Прекрасно понимая, к чему это приведет в дальнейшем, и пытаясь предотвратить конфликт, Витте буквально сбился с ног в поисках мирного способа урегулирования отношений.
Он добился от Покотилова выделения денег на взятки китайцам; он с огромным трудом упросил Муравьева не начинать военной операции, пока не будут исчерпаны все иные пути. Он добрый десяток раз выходил и на китайского посла в Петербурге, и на Ли Хунчжана, умоляя их уступить требованиям России. И только в начале марта что-то стронулось: сначала у него взяли-таки деньги без твердых гарантий, а затем, уже в марте, Поднебесная империя уступила и тем самым признала свое полное поражение.
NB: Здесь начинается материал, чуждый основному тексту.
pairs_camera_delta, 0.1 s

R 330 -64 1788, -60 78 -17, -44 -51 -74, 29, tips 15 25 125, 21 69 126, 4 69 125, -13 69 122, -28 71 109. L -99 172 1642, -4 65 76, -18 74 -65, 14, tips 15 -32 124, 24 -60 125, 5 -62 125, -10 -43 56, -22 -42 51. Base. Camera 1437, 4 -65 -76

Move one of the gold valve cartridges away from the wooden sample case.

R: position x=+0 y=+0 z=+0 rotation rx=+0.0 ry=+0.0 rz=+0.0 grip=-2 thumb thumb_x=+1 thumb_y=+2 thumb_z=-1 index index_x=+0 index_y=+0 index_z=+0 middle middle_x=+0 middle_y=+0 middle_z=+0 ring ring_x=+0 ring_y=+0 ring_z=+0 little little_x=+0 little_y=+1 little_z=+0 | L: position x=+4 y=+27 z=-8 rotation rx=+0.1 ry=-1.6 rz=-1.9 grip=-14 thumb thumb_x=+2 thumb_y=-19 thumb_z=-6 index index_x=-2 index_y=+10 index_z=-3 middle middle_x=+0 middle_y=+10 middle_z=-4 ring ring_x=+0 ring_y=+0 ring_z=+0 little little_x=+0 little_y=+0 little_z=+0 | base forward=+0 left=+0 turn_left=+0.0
Но лишь немногие, такие как Витте, понимали, что поражение на самом деле во всем Китае признал один Ли Хунчжан.
* * *6 марта 1898 года право на 99-летнюю аренду порта Циндао, он же Киао-Чао, вместе с 50-километровой полосой вокруг залива и предоставлением горных и железнодорожных концессий получила Германия, а спустя неделю, 15 марта, и Россия подписала в Пекине заключительную конвенцию. И вот по этой конвенции России дозволялось почти все: и строительство новой, Южной, ветки КВЖД, и приобретение портов Порт-Артур и Далянвань, и 25-летняя аренда полуострова со всеми прилегающими островами.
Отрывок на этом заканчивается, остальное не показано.